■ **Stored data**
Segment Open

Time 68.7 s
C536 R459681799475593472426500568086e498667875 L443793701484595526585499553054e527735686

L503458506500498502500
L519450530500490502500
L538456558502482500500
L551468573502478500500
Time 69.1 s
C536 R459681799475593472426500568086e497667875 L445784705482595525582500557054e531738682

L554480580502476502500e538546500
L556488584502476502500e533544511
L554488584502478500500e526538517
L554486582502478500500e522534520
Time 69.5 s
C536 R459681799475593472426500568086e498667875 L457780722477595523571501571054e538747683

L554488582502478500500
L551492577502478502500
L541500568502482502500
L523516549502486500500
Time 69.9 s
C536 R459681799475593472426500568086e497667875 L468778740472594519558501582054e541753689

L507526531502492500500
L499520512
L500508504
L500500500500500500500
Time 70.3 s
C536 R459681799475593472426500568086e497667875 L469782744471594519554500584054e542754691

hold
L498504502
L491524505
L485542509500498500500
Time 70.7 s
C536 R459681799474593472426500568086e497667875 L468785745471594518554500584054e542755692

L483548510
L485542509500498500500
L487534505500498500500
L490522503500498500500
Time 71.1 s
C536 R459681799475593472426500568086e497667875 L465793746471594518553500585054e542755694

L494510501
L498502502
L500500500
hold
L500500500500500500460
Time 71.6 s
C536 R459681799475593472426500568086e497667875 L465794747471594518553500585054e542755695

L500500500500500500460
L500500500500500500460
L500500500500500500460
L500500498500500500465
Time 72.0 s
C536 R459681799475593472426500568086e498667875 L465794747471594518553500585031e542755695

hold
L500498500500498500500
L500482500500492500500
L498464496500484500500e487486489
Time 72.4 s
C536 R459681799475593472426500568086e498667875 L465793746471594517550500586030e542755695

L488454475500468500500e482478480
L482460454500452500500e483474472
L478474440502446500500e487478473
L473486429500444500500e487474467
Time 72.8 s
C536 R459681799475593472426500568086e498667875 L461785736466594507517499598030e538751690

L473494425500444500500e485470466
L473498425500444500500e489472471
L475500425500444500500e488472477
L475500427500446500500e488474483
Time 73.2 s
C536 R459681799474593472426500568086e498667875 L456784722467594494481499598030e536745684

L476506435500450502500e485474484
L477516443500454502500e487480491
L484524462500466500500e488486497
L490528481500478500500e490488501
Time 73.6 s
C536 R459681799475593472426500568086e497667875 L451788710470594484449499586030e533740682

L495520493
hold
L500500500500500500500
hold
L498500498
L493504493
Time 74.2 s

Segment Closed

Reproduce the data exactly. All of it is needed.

Time 68.7 s
C536 R459681799475593472426500568086e498667875 L443793701484595526585499553054e527735686

L503458506500498502500
L519450530500490502500
L538456558502482500500
L551468573502478500500
Time 69.1 s
C536 R459681799475593472426500568086e497667875 L445784705482595525582500557054e531738682

L554480580502476502500e538546500
L556488584502476502500e533544511
L554488584502478500500e526538517
L554486582502478500500e522534520
Time 69.5 s
C536 R459681799475593472426500568086e498667875 L457780722477595523571501571054e538747683

L554488582502478500500
L551492577502478502500
L541500568502482502500
L523516549502486500500
Time 69.9 s
C536 R459681799475593472426500568086e497667875 L468778740472594519558501582054e541753689

L507526531502492500500
L499520512
L500508504
L500500500500500500500
Time 70.3 s
C536 R459681799475593472426500568086e497667875 L469782744471594519554500584054e542754691

hold
L498504502
L491524505
L485542509500498500500
Time 70.7 s
C536 R459681799474593472426500568086e497667875 L468785745471594518554500584054e542755692

L483548510
L485542509500498500500
L487534505500498500500
L490522503500498500500
Time 71.1 s
C536 R459681799475593472426500568086e497667875 L465793746471594518553500585054e542755694

L494510501
L498502502
L500500500
hold
L500500500500500500460
Time 71.6 s
C536 R459681799475593472426500568086e497667875 L465794747471594518553500585054e542755695

L500500500500500500460
L500500500500500500460
L500500500500500500460
L500500498500500500465
Time 72.0 s
C536 R459681799475593472426500568086e498667875 L465794747471594518553500585031e542755695

hold
L500498500500498500500
L500482500500492500500
L498464496500484500500e487486489
Time 72.4 s
C536 R459681799475593472426500568086e498667875 L465793746471594517550500586030e542755695

L488454475500468500500e482478480
L482460454500452500500e483474472
L478474440502446500500e487478473
L473486429500444500500e487474467
Time 72.8 s
C536 R459681799475593472426500568086e498667875 L461785736466594507517499598030e538751690

L473494425500444500500e485470466
L473498425500444500500e489472471
L475500425500444500500e488472477
L475500427500446500500e488474483
Time 73.2 s
C536 R459681799474593472426500568086e498667875 L456784722467594494481499598030e536745684

L476506435500450502500e485474484
L477516443500454502500e487480491
L484524462500466500500e488486497
L490528481500478500500e490488501
Time 73.6 s
C536 R459681799475593472426500568086e497667875 L451788710470594484449499586030e533740682

L495520493
hold
L500500500500500500500
hold
L498500498
L493504493
Time 74.2 s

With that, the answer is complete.